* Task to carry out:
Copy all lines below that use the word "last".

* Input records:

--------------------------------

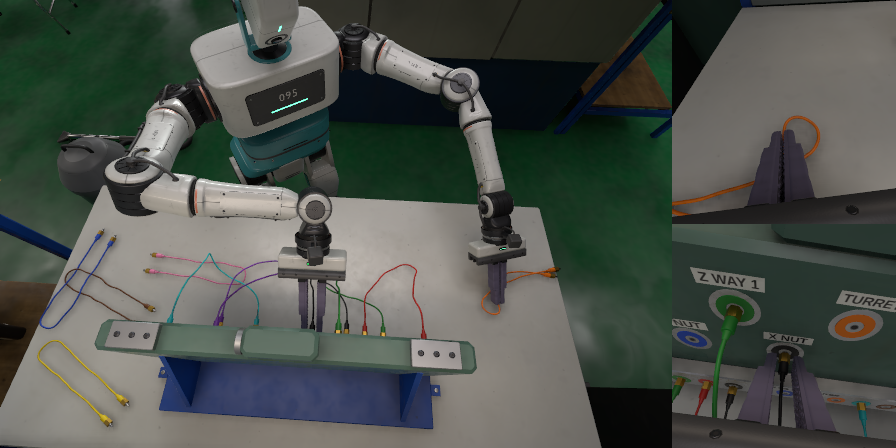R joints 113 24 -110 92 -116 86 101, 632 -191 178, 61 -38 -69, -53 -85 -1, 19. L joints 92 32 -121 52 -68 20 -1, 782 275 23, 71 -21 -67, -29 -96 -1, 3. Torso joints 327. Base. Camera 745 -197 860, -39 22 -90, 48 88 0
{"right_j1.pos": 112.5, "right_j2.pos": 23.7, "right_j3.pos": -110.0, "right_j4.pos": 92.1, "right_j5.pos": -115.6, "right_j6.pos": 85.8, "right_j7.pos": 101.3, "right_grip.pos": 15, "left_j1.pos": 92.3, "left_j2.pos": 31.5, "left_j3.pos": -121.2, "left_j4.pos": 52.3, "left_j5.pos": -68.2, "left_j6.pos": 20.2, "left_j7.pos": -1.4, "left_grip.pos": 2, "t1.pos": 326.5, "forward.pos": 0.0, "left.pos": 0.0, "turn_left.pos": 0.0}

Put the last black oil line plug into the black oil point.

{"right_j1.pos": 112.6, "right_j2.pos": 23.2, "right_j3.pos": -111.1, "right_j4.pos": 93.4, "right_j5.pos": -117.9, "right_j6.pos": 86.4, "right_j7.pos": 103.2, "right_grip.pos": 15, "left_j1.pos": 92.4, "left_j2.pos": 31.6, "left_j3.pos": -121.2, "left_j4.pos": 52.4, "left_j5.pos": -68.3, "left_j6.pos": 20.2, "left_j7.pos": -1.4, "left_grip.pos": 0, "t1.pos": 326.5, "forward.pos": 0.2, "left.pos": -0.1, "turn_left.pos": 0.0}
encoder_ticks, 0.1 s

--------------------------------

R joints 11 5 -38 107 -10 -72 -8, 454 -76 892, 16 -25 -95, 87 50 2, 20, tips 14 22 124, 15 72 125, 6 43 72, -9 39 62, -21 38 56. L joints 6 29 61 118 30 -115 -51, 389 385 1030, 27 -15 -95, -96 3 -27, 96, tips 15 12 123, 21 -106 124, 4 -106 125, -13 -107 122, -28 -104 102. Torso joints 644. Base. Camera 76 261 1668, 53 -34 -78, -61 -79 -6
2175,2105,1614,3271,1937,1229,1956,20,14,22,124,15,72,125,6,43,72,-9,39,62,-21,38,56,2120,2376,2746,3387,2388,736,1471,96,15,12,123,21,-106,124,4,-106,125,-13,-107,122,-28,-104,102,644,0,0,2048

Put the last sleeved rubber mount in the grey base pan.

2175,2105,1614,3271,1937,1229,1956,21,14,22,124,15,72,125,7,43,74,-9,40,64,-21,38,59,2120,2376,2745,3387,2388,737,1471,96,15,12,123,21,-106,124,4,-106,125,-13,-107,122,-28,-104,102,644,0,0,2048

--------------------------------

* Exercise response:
Put the last black oil line plug into the black oil point.
Put the last sleeved rubber mount in the grey base pan.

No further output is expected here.